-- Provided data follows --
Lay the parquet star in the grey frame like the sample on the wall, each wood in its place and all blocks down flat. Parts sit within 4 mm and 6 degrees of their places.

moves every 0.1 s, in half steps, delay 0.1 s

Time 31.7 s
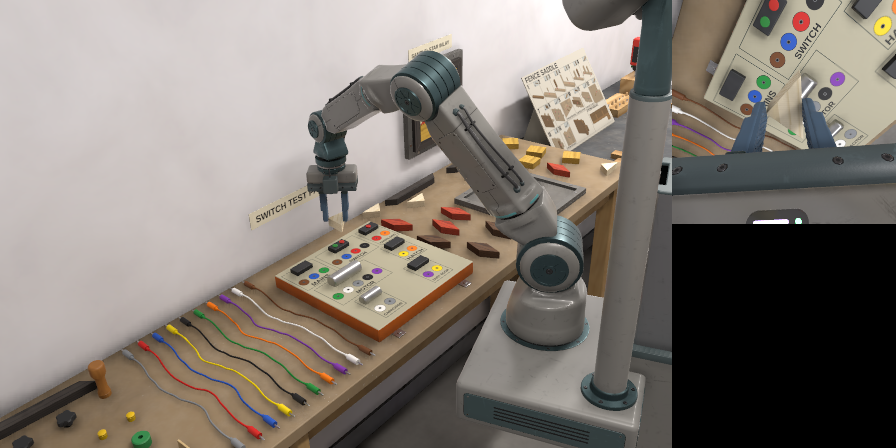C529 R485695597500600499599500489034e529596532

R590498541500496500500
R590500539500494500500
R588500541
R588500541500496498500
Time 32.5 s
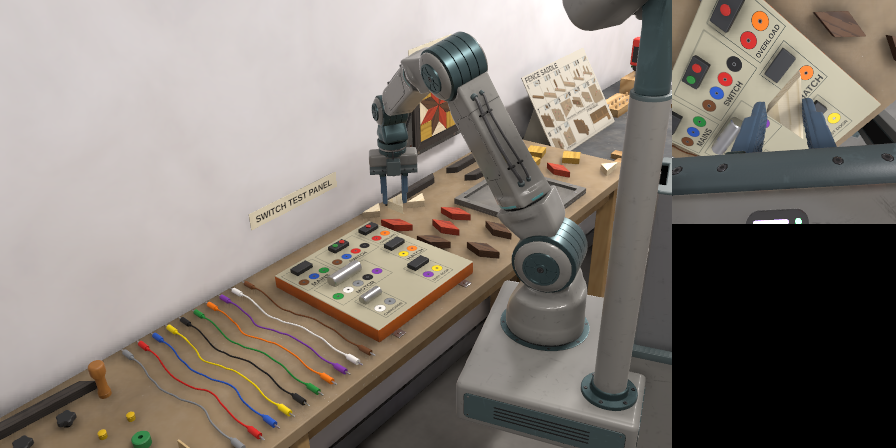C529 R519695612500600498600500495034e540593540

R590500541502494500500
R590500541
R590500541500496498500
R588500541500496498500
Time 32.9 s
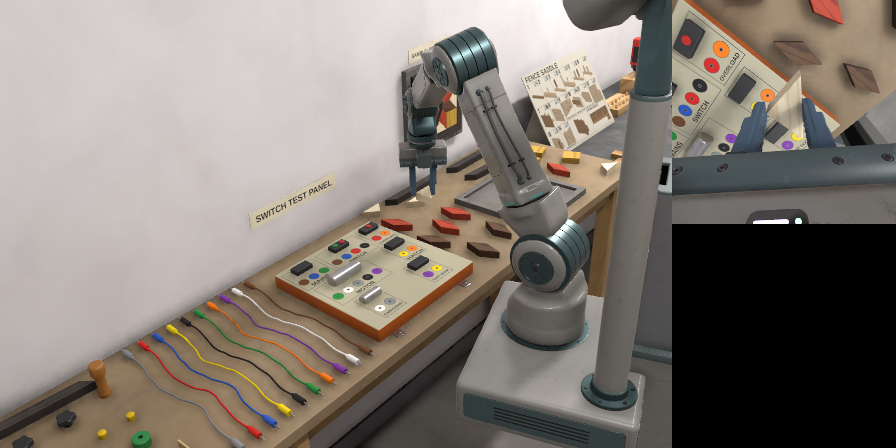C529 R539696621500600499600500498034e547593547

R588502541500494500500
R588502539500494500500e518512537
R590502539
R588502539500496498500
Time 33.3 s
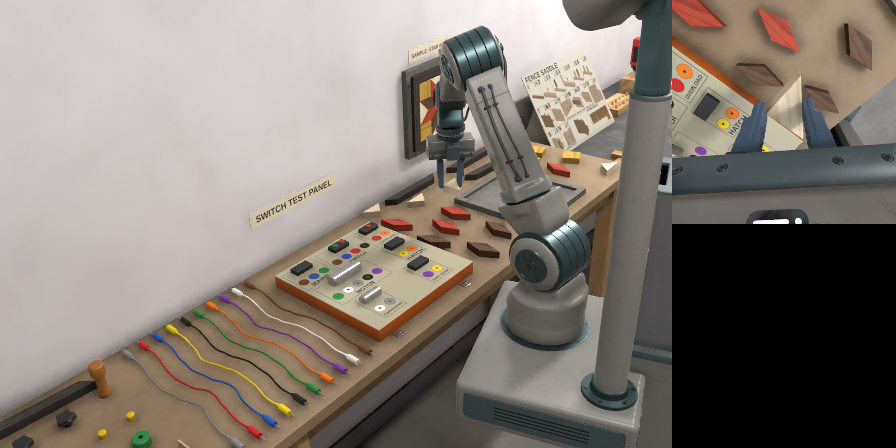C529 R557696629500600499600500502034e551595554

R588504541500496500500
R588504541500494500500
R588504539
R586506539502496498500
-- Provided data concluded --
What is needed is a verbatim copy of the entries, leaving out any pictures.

Lay the parquet star in the grey frame like the sample on the wall, each wood in its place and all blocks down flat. Parts sit within 4 mm and 6 degrees of their places.

moves every 0.1 s, in half steps, delay 0.1 s

Time 31.7 s
C529 R485695597500600499599500489034e529596532

R590498541500496500500
R590500539500494500500
R588500541
R588500541500496498500
Time 32.5 s
C529 R519695612500600498600500495034e540593540

R590500541502494500500
R590500541
R590500541500496498500
R588500541500496498500
Time 32.9 s
C529 R539696621500600499600500498034e547593547

R588502541500494500500
R588502539500494500500e518512537
R590502539
R588502539500496498500
Time 33.3 s
C529 R557696629500600499600500502034e551595554

R588504541500496500500
R588504541500494500500
R588504539
R586506539502496498500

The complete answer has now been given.